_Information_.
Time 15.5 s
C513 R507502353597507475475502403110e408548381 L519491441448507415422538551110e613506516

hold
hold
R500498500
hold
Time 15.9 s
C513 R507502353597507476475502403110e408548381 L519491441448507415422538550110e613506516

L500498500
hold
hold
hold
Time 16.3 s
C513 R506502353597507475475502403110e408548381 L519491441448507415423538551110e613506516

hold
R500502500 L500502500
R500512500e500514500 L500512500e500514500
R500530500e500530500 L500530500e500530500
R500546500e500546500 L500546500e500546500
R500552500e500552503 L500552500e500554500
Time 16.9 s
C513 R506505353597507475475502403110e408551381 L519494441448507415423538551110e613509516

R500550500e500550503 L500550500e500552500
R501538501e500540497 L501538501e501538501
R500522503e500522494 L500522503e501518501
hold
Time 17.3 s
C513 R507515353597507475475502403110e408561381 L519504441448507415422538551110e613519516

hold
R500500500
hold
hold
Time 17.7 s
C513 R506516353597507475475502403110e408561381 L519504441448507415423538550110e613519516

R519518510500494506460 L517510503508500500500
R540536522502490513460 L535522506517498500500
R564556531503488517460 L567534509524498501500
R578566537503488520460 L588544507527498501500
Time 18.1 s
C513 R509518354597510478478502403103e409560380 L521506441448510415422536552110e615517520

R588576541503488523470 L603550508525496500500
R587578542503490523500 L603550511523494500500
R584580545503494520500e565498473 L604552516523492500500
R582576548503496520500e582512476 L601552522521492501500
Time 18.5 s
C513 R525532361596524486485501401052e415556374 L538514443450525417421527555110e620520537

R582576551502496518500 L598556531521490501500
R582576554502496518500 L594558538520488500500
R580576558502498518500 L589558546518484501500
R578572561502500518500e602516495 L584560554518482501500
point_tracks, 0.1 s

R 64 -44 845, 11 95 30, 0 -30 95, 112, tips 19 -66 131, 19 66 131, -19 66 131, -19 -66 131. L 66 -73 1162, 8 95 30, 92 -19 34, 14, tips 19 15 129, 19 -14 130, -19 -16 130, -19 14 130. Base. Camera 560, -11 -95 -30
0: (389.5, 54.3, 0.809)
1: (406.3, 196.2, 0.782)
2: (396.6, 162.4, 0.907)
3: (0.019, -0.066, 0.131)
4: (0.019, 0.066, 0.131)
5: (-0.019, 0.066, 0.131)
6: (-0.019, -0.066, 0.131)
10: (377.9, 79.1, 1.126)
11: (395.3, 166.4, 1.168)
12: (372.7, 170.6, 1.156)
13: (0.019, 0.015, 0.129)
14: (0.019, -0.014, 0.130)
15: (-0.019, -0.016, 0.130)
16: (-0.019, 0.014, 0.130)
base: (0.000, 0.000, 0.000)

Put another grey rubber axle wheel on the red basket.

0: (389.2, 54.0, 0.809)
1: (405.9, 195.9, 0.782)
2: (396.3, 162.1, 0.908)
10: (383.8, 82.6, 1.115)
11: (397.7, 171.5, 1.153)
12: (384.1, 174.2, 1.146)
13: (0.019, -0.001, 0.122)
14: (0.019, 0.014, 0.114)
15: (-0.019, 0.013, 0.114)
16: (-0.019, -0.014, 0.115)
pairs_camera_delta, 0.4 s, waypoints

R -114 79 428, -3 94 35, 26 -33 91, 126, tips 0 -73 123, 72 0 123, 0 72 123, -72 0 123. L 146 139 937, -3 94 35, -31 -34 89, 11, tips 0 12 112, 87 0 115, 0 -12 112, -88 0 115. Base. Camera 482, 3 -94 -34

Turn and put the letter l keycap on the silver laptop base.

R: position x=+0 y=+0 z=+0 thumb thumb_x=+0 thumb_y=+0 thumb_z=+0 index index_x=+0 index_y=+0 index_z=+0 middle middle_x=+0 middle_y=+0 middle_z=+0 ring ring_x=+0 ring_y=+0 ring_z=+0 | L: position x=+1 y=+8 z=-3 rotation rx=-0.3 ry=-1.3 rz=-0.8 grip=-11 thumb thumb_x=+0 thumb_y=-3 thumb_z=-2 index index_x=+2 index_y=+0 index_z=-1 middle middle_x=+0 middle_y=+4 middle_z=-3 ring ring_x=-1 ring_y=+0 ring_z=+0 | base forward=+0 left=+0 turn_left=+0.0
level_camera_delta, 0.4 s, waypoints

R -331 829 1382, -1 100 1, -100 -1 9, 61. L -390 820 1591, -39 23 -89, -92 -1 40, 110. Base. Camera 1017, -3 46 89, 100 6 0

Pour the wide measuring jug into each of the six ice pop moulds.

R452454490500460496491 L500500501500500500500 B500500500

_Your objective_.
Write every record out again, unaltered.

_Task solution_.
Time 15.5 s
C513 R507502353597507475475502403110e408548381 L519491441448507415422538551110e613506516

hold
hold
R500498500
hold
Time 15.9 s
C513 R507502353597507476475502403110e408548381 L519491441448507415422538550110e613506516

L500498500
hold
hold
hold
Time 16.3 s
C513 R506502353597507475475502403110e408548381 L519491441448507415423538551110e613506516

hold
R500502500 L500502500
R500512500e500514500 L500512500e500514500
R500530500e500530500 L500530500e500530500
R500546500e500546500 L500546500e500546500
R500552500e500552503 L500552500e500554500
Time 16.9 s
C513 R506505353597507475475502403110e408551381 L519494441448507415423538551110e613509516

R500550500e500550503 L500550500e500552500
R501538501e500540497 L501538501e501538501
R500522503e500522494 L500522503e501518501
hold
Time 17.3 s
C513 R507515353597507475475502403110e408561381 L519504441448507415422538551110e613519516

hold
R500500500
hold
hold
Time 17.7 s
C513 R506516353597507475475502403110e408561381 L519504441448507415423538550110e613519516

R519518510500494506460 L517510503508500500500
R540536522502490513460 L535522506517498500500
R564556531503488517460 L567534509524498501500
R578566537503488520460 L588544507527498501500
Time 18.1 s
C513 R509518354597510478478502403103e409560380 L521506441448510415422536552110e615517520

R588576541503488523470 L603550508525496500500
R587578542503490523500 L603550511523494500500
R584580545503494520500e565498473 L604552516523492500500
R582576548503496520500e582512476 L601552522521492501500
Time 18.5 s
C513 R525532361596524486485501401052e415556374 L538514443450525417421527555110e620520537

R582576551502496518500 L598556531521490501500
R582576554502496518500 L594558538520488500500
R580576558502498518500 L589558546518484501500
R578572561502500518500e602516495 L584560554518482501500
point_tracks, 0.1 s

R 64 -44 845, 11 95 30, 0 -30 95, 112, tips 19 -66 131, 19 66 131, -19 66 131, -19 -66 131. L 66 -73 1162, 8 95 30, 92 -19 34, 14, tips 19 15 129, 19 -14 130, -19 -16 130, -19 14 130. Base. Camera 560, -11 -95 -30
0: (389.5, 54.3, 0.809)
1: (406.3, 196.2, 0.782)
2: (396.6, 162.4, 0.907)
3: (0.019, -0.066, 0.131)
4: (0.019, 0.066, 0.131)
5: (-0.019, 0.066, 0.131)
6: (-0.019, -0.066, 0.131)
10: (377.9, 79.1, 1.126)
11: (395.3, 166.4, 1.168)
12: (372.7, 170.6, 1.156)
13: (0.019, 0.015, 0.129)
14: (0.019, -0.014, 0.130)
15: (-0.019, -0.016, 0.130)
16: (-0.019, 0.014, 0.130)
base: (0.000, 0.000, 0.000)

Put another grey rubber axle wheel on the red basket.

0: (389.2, 54.0, 0.809)
1: (405.9, 195.9, 0.782)
2: (396.3, 162.1, 0.908)
10: (383.8, 82.6, 1.115)
11: (397.7, 171.5, 1.153)
12: (384.1, 174.2, 1.146)
13: (0.019, -0.001, 0.122)
14: (0.019, 0.014, 0.114)
15: (-0.019, 0.013, 0.114)
16: (-0.019, -0.014, 0.115)
pairs_camera_delta, 0.4 s, waypoints

R -114 79 428, -3 94 35, 26 -33 91, 126, tips 0 -73 123, 72 0 123, 0 72 123, -72 0 123. L 146 139 937, -3 94 35, -31 -34 89, 11, tips 0 12 112, 87 0 115, 0 -12 112, -88 0 115. Base. Camera 482, 3 -94 -34

Turn and put the letter l keycap on the silver laptop base.

R: position x=+0 y=+0 z=+0 thumb thumb_x=+0 thumb_y=+0 thumb_z=+0 index index_x=+0 index_y=+0 index_z=+0 middle middle_x=+0 middle_y=+0 middle_z=+0 ring ring_x=+0 ring_y=+0 ring_z=+0 | L: position x=+1 y=+8 z=-3 rotation rx=-0.3 ry=-1.3 rz=-0.8 grip=-11 thumb thumb_x=+0 thumb_y=-3 thumb_z=-2 index index_x=+2 index_y=+0 index_z=-1 middle middle_x=+0 middle_y=+4 middle_z=-3 ring ring_x=-1 ring_y=+0 ring_z=+0 | base forward=+0 left=+0 turn_left=+0.0
level_camera_delta, 0.4 s, waypoints

R -331 829 1382, -1 100 1, -100 -1 9, 61. L -390 820 1591, -39 23 -89, -92 -1 40, 110. Base. Camera 1017, -3 46 89, 100 6 0

Pour the wide measuring jug into each of the six ice pop moulds.

R452454490500460496491 L500500501500500500500 B500500500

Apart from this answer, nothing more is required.